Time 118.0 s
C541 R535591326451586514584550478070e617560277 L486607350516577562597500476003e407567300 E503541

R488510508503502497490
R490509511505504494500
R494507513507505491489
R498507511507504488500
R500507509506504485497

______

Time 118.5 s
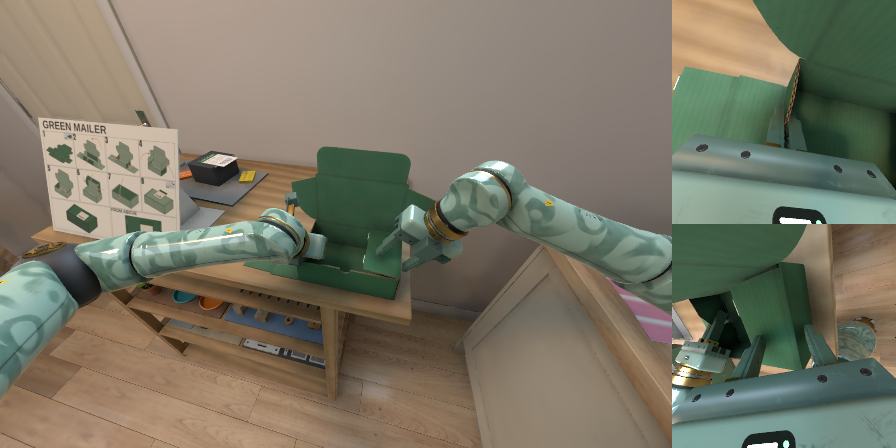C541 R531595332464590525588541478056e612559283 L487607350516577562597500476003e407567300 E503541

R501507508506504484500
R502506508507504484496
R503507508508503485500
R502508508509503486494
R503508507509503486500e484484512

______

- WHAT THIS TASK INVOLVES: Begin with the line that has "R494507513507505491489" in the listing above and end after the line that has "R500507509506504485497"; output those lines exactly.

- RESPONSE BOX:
R494507513507505491489
R498507511507504488500
R500507509506504485497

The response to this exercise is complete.